I have a simple database consisting of 2 tables (say, Items and Users), where a column of the Users is their User_ID, a column of the Items is their Item_ID and another column of the Items is a foreign key to a User_ID, for instance:
Items Users
Item_ID Value_A Its_User_ID ... User_ID Name ...
1 35 1 1 Alice
2 991 1 2 John
3 20 2
Imagine I want to denormalize this database, i.e. I'm adding the value of column Name from table Users into table Items for performance reasons when querying the data. My current solution is the following:
items['User_Name'] = pd.Series([users.loc[users['User_ID']==x, 'Name'].iloc[0]

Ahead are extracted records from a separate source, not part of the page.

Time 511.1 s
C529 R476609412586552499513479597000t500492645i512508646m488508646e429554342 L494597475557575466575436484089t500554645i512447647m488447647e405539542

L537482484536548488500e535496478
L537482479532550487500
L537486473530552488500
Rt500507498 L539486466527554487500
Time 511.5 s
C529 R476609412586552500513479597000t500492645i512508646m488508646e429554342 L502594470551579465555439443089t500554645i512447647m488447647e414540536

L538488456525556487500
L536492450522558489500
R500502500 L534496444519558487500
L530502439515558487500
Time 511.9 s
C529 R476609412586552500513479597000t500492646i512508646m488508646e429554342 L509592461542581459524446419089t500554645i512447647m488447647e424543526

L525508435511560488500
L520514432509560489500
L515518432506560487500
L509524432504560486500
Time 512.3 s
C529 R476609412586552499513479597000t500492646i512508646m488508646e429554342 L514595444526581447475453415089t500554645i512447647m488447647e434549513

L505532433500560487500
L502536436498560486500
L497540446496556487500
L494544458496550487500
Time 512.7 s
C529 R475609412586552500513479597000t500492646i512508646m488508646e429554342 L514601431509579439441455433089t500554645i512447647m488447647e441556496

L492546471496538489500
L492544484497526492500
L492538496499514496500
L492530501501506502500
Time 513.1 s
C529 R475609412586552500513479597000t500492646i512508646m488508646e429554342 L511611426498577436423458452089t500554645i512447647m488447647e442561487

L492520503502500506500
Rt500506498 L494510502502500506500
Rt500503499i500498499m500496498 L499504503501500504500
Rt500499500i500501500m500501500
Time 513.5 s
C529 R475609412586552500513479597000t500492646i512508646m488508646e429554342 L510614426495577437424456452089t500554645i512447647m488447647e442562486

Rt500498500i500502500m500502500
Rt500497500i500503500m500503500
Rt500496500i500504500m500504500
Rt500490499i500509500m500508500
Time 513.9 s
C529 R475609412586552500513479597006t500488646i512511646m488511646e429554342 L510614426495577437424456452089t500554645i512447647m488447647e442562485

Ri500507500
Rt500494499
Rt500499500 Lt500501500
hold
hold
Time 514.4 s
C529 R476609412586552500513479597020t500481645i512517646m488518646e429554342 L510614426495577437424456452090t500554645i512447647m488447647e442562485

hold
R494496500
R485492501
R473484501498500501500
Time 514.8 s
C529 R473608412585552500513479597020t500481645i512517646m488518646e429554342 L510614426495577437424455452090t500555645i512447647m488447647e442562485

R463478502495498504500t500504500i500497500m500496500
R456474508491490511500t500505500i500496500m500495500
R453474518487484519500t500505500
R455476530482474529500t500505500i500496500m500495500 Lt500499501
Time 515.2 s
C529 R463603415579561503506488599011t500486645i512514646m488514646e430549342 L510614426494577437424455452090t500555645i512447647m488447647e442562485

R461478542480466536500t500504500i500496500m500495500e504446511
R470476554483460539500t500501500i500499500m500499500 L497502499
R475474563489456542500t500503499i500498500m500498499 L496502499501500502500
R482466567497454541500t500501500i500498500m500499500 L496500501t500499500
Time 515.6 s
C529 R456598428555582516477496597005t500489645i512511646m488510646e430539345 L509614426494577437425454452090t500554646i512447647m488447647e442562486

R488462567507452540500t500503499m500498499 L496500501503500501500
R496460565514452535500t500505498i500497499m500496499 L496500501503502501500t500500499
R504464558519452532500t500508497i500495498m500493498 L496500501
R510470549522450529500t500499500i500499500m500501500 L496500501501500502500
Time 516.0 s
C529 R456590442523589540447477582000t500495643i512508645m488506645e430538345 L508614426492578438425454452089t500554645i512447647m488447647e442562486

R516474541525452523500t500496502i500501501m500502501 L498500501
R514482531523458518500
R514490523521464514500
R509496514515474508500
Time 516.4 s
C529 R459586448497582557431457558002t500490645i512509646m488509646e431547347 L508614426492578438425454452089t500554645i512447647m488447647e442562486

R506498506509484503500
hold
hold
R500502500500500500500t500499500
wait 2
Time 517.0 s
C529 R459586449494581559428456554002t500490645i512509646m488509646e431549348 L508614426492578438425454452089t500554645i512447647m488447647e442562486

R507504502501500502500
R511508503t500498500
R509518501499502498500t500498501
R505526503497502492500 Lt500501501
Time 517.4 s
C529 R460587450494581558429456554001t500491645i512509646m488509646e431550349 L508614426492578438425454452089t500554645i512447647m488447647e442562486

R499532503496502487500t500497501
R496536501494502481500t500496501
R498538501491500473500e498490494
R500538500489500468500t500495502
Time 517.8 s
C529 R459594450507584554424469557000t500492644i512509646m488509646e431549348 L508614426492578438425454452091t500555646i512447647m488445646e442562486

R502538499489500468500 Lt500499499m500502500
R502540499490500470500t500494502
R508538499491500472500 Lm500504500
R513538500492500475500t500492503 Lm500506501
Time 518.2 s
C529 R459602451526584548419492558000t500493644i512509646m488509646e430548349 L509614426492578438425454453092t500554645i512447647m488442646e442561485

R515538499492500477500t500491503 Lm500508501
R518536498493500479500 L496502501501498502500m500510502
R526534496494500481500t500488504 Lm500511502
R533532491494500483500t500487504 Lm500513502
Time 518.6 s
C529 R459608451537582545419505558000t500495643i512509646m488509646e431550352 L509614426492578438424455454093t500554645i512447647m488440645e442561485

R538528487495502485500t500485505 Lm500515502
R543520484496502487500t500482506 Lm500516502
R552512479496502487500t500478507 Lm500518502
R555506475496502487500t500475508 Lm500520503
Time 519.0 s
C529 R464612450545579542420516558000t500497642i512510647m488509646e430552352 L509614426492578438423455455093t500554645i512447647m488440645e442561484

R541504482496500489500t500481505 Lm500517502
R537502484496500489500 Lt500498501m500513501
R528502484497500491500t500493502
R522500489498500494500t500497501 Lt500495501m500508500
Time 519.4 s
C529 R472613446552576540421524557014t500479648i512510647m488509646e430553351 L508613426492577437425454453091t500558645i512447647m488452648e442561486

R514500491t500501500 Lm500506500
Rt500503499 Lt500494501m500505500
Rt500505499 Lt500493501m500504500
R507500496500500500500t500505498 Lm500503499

for x in items['Its_User_ID']])
That is, I'm adding the column as a Pandas Series constructed from a comprehension list, which uses .loc[] to retrieve the names of the users with a specific ID, and .iloc[0] to get the first element of the selection (which is the only one because user IDs are unique).
But this solution is really slow for large sets of items. I did the following tests:
- For 1000 items and ~200K users: 20 seconds.
- For ~400K items and ~200K users: 2.5 hours. (and this is the real data size).
Because this approach is column-wise, its execution time grows multiplicatively by the number of columns for which I'm doing this process, and gets too time-expensive. While I haven't tried using for loops to fill the new Series row by row, I expect that it should be much more costly. Are there other approaches that I'm ignoring? Is there a possible solution that takes a few minutes instead of a few hours?